When things upset me I have a set back too. Even the smallest things I make a big deal over and I can’t stop dwelling. So I understand that.
I used to have the same sleep problems when I was your age but it changed when I got older. I then found I was sleeping too much.
Sometimes when you worry about something you can find it difficult eating. Even when it’s something you like. I found that when I was on Mirtazipine I was eating too much but on the Duloxetine I went days just on a piece of toast. But I suppose the over/under eating was a way of well I can’t explain it.
My nan used to say the same thing as your mum and she was wrong. Her way of helping was to stuff me with protah (a sort of pancake type thing)
Duke
Lol thank you. And I’m starting to ear right again. I’m having cereal in the morning instead of yogurt
Hi Rawrimaturtle
I glad you like my email. It was a bit lame though.
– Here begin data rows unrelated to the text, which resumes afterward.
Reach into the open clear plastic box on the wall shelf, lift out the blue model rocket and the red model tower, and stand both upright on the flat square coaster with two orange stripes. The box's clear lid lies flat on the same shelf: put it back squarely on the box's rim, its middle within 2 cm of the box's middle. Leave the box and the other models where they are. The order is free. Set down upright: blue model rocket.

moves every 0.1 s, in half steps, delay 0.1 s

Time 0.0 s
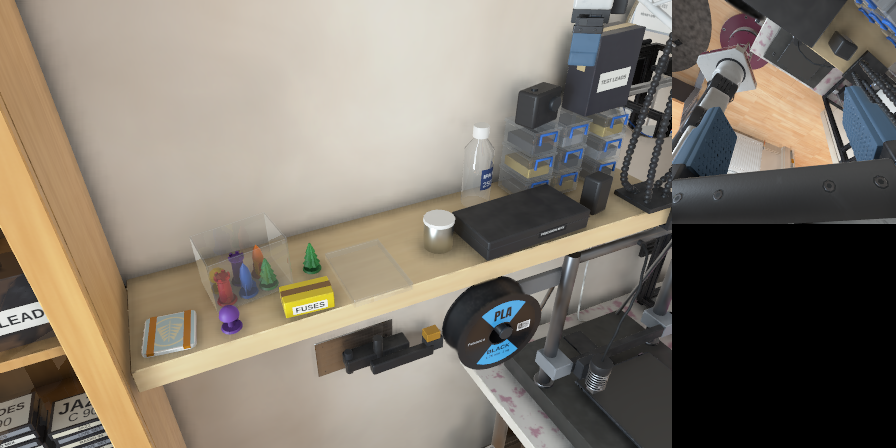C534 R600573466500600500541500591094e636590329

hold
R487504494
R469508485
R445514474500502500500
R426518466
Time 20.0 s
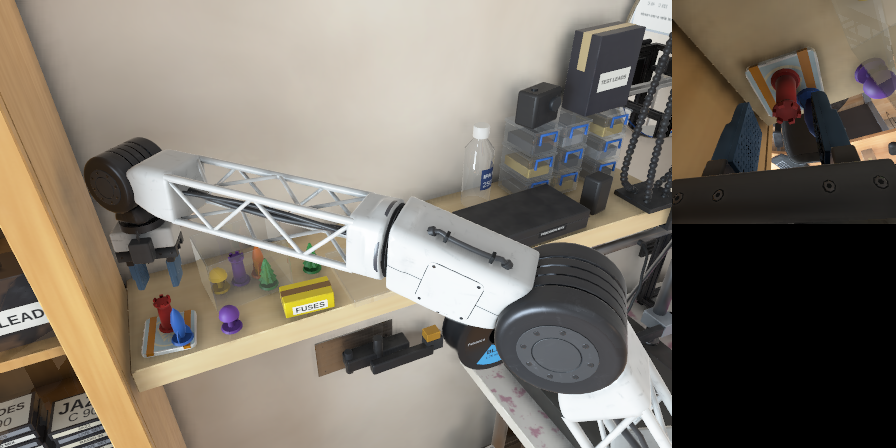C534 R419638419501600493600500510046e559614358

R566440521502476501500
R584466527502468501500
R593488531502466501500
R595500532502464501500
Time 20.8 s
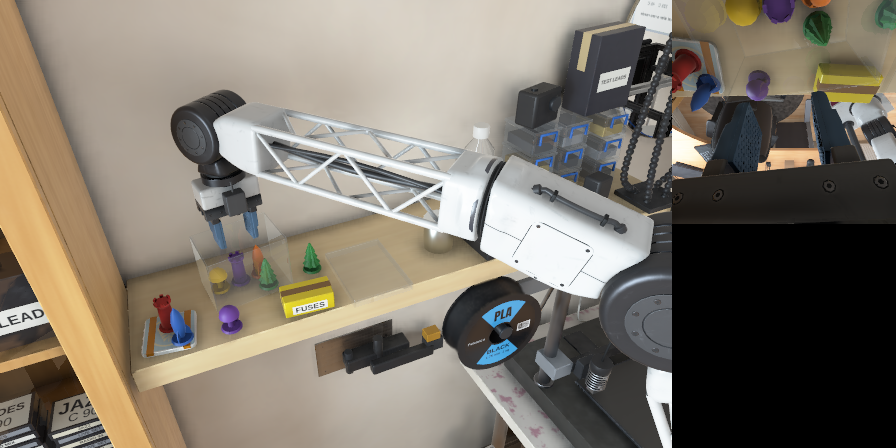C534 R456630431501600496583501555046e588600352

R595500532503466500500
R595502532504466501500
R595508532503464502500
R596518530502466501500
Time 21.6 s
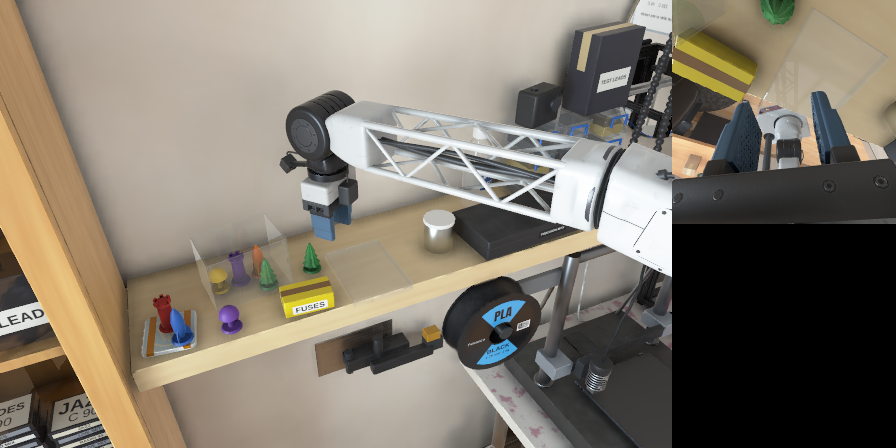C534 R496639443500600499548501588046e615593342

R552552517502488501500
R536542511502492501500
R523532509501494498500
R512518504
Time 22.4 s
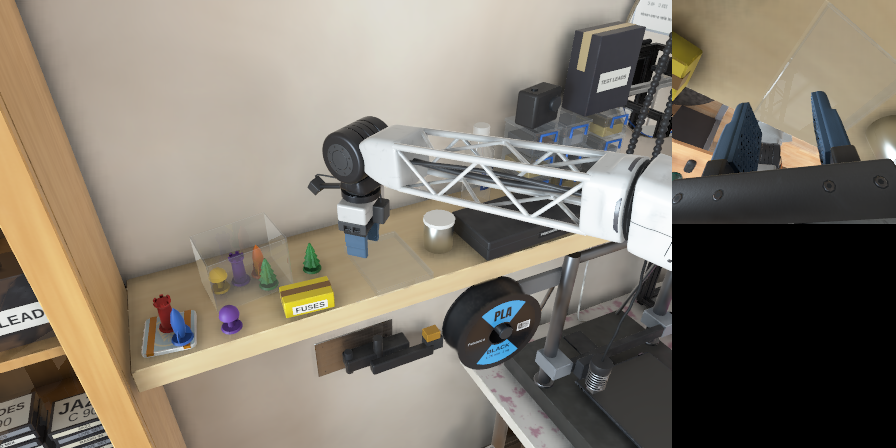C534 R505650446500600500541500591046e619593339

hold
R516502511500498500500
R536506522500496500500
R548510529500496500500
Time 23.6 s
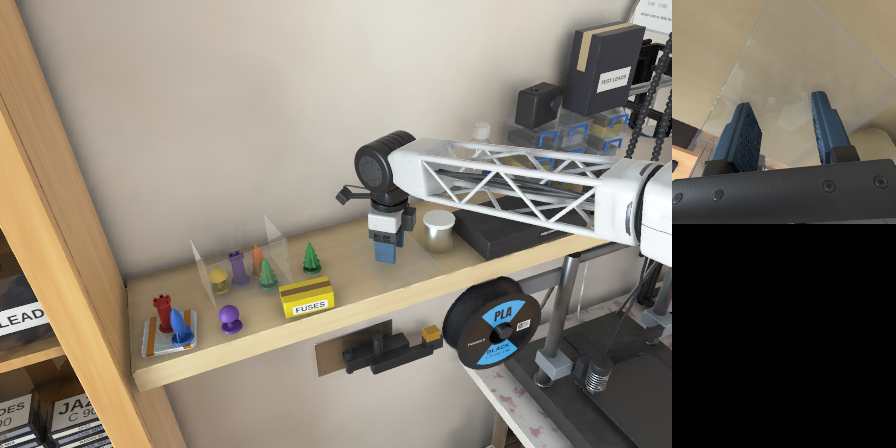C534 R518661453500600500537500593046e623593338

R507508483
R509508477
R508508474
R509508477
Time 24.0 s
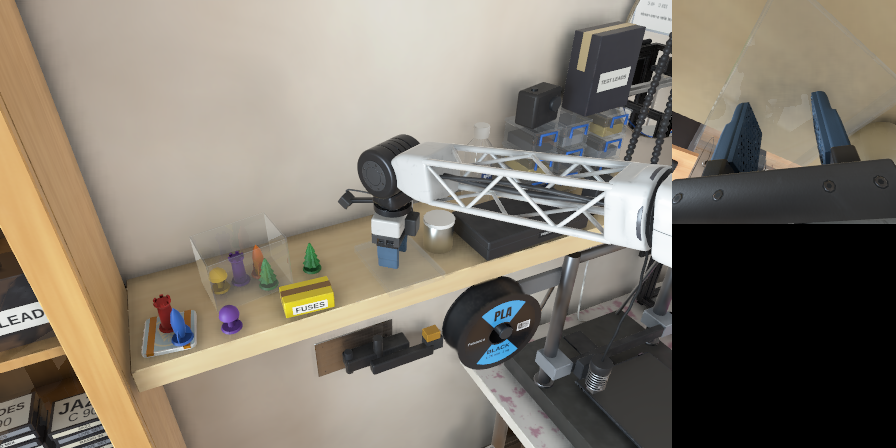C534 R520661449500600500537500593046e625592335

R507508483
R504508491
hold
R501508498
I’m pleased that you are eating properly. I’m not pleased that you cut again. I know it’s hard to stop but we are here for you.
I still think you should do some research. I know it’s hard when you think your parents don’t understand. The truth is they never do and it does not mean they don’t love you.
You have to find a way to get help. It might be hard at first and the things that you try might not work at first but keep going. There is no doubt in my mind that you will overcome it. There are lots of girls that have been through what you are so it’s very common and you are not alone. Different things work for different people.